Accelerating Progress in Tobacco Control: The Example of Tobacco Litigation in India and South Africa

AUGUST 27, 2015

The years have seen a rise in the burden of disease and death associated with tobacco. According to the World Health Organization (WHO), tobacco use kills nearly 6 million people a year.1More than 5 million of these deaths are a result of direct tobacco use, and about 600,000 are due to non-smokers’ exposure to secondhand smoke.2 While tobacco use is of concern in countries around the world, the greatest burden on health due to tobacco has been felt in developing countries.3

States have an obligation under international human rights law to promote, protect, and fulfill the right to the highest attainable standard of health.4 The Framework Convention on Tobacco Control (FCTC) further reaffirms the right of all people to the highest attainable standard of health and sets standards for States to curtail the burden of tobacco. Moreover, the right to health is now well recognized in many State constitutions. Various constitutional provisions, such as those obliging courts to consider international law in their judgments and those establishing the need for the independence of the judiciary and standing, provide a basis for holding States accountable for their obligations.

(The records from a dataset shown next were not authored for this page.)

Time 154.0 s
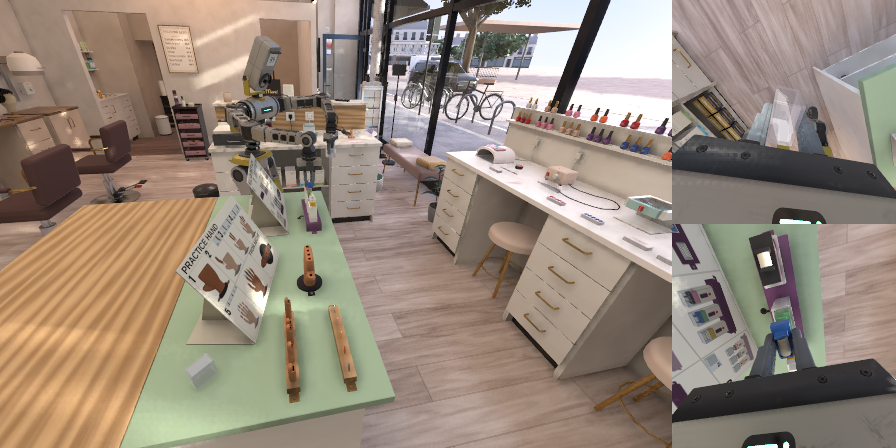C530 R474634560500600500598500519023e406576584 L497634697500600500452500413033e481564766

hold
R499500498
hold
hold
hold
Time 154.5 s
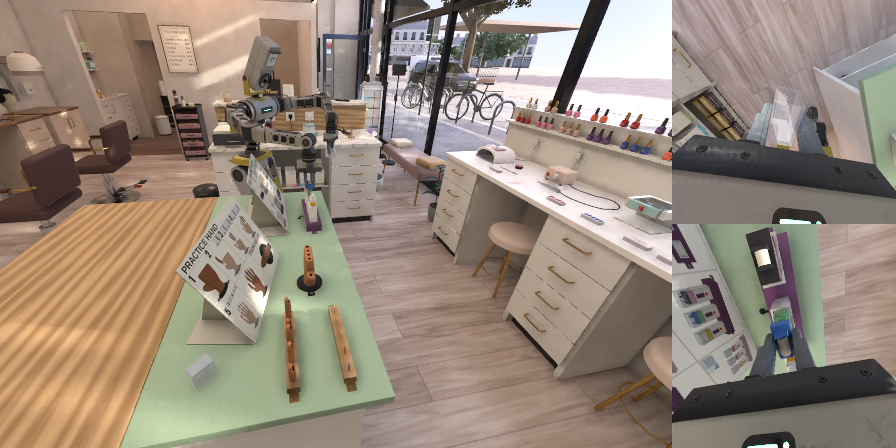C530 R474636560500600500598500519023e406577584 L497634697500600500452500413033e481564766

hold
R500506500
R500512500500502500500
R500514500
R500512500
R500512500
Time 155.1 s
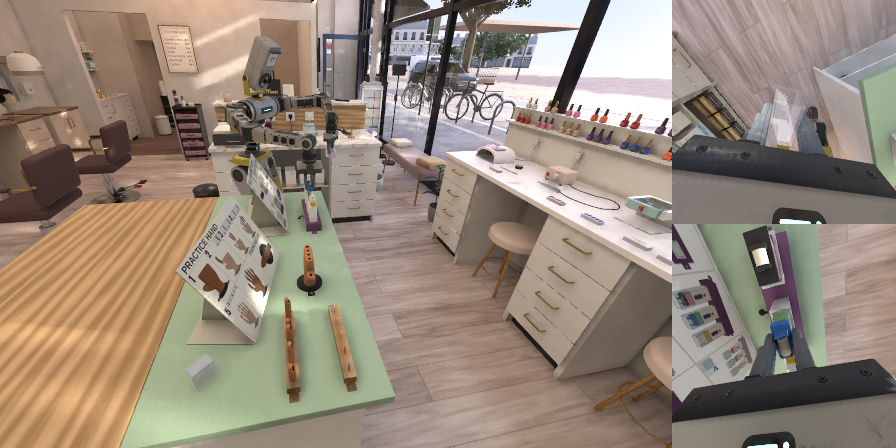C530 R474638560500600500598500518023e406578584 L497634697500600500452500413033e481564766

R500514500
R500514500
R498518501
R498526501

According to the Office of the UN High Commission for Human Rights, nearly 115 constitutions around the world speak to the right to health.5 In the Americas alone, 18 of 35 countries in the region now recognize a constitutional right to health.6

In efforts to help protect health, countries throughout the world have taken significant steps to regulate tobacco use through the implementation of tax initiatives, education and awareness strategies, packaging and labeling requirements, and smoke-free laws. Yet the tobacco industry has struck back, often through litigation, claiming that regulation of tobacco violates its right to freedom of expression, enterprise, and property. The regulation of tobacco brings into question the need to balance fundamental rights. Applying the principle of proportionality and relying upon constitutional guarantees of the rights to health and life, courts around the world have played a vital role in upholding smoke-free legislation and bans on advertising in efforts to protect the right to health examples of litigation.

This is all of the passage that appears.